Gostaríamos de descer no aeroporto de Guarulhos e conseguir chegar ao nosso destino na zona sul de São Paulo, sem passar pelas favelas que margeiam o caminho, feridas abertas no pensamento urbanístico de muitos. Um último livro de Amir Klynk relata sua experiência em trazer seu barco, em cima de uma carreta, do interior para o Guarujá, em que o velejador define seu conceito de urbanismo ao reclamar dos desmandos encontrados no caminho percorrido dentro de São Paulo, que inclui os cartazes dos políticos, as favelas, mas, também os “gatos” das ligações elétricas clandestinas que, várias vezes interromperam sua viagem com o espocar de luzes, como se fossem fogos de início de ano.

Procura-se a qualidade urbanistica pela adoção de processos higienistas, desprezando as causas para combater os efeitos.
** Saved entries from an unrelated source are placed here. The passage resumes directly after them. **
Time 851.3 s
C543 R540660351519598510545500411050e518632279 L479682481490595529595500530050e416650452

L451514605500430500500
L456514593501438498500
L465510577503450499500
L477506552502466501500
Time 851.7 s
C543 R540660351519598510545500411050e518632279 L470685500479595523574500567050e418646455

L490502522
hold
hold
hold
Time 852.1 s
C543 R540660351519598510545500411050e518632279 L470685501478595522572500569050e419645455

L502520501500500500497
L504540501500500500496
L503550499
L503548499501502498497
Ainda agora, na Praça da Sé, impede-se que pessoas carentes durmam nos bancos públicos, fazendo-os de impossível uso para essa finalidade. Não são, essas pessoas, recolhidas a abrigos ou a lugares que possam habitar. Nada disso. O que se faz é construir bancos de inegável traço higienista, embora, do outro lado, o urbanismo de alguns possa ser aplacado pela expulsão dessas pessoas carentes da Praça da Sé.
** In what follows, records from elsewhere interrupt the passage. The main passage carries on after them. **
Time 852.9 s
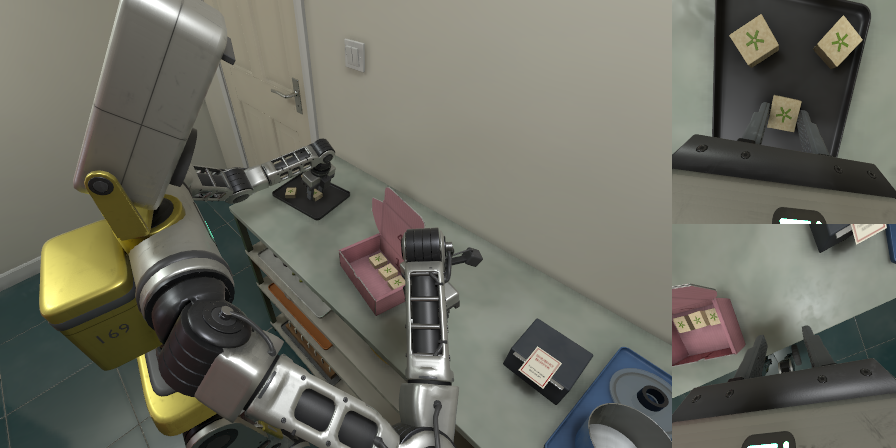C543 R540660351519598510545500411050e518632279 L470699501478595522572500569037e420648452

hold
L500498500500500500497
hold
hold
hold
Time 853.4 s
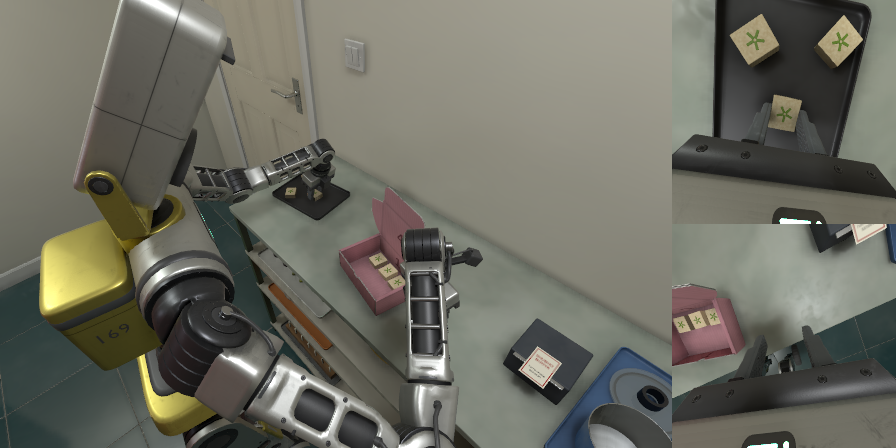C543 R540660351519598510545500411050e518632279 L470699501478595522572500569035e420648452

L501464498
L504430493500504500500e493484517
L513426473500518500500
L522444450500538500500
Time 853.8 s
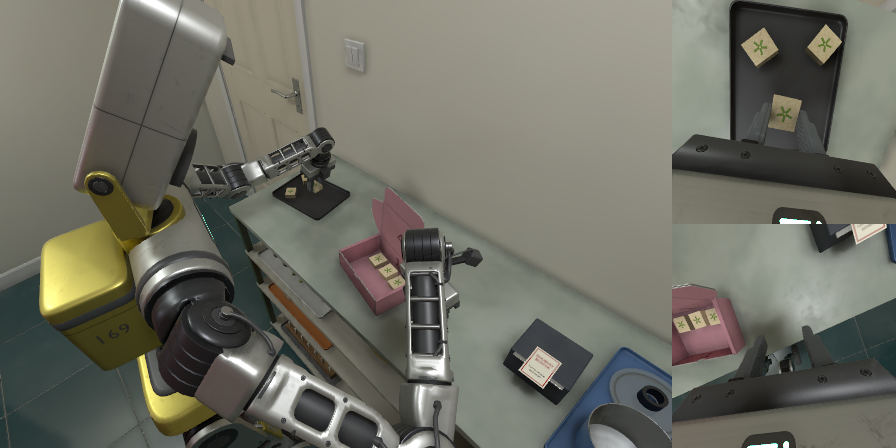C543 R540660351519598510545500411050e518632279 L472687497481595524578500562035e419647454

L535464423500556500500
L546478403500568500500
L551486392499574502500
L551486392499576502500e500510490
Achamos pouco, muito pouco, que se desprezem as causas para atacar os efeitos. Alterar a forma de realocar o mobiliário urbano não irá, de forma alguma, conduzir a cidade para um ideal maior de limpeza. Entendemos que é fortemente inexata e demagógica a campanha “cidade limpa” que altera a forma de permissão para instalação do mobiliário urbano. Até o fim do ano continuaremos a ver nossa cidade com a mesma cara sem qualquer êxito na intenção de torná-la, por força dessa nova lei , mais limpa.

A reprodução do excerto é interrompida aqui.